Awans spółdzielni kierowanej przez Dariusza Sapińskiego – po trwającej ponad dekadę pogoni za Mlekpolem – był możliwy, ponieważ w ubiegłym roku zwiększyła ona przychody o 11 proc. Wartość sprzedaży grupy zarządzanej przez Edmunda Borawskiego urosła w tym czasie o 2 proc.
Czy przewaga jest do utrzymania? Dariusz Sapiński woli nie zapeszać. – Sytuacja na rynku jest niestabilna, nie sprzyjają nam niższe ceny i silny złoty – mówi ostrożnie szef Mlekovity.
Wypasione kontra Łaciate
W 2014 r. Mlekpol wydał na inwestycje 107,4 mln zł, czyli 29 mln zł więcej niż Mlekovita. Efekty przynosi nie tylko rozbudowa zakładów, ale i przejęcia.

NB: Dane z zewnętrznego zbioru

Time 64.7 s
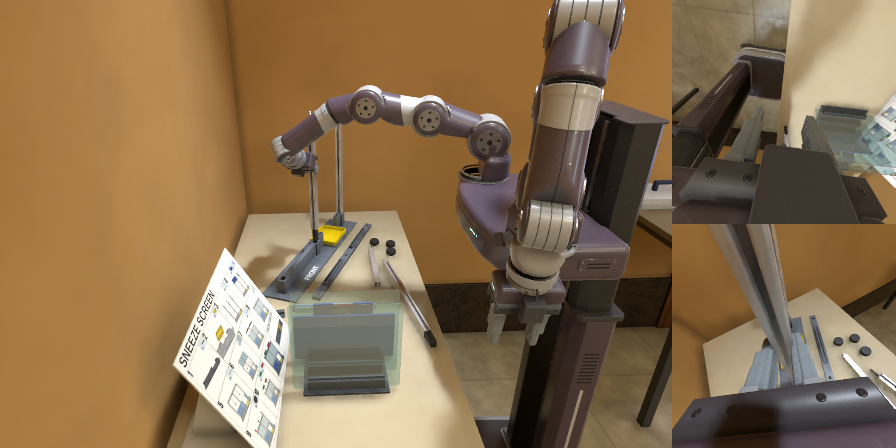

Po włączeniu do grupy na początku 2015 r. przetwórni w Tomaszowie Lubelskim Mlekovita ma 14 zakładów, o dwa więcej niż Mlekpol.
– W ostatnich latach Mlekovita była bardziej aktywna, jeżeli chodzi o przyłączanie spółdzielni – mówi Jadwiga Seremak-Bulge z Instytutu Ekonomiki Rolnictwa i Gospodarki Żywnościowej. – Mlekpol po przejęciu Rolmleczu w 2008 r. (na celowniku miała go też Mlekovita – red.) skupił się na scalaniu grupy i rozwoju organicznym – dodaje.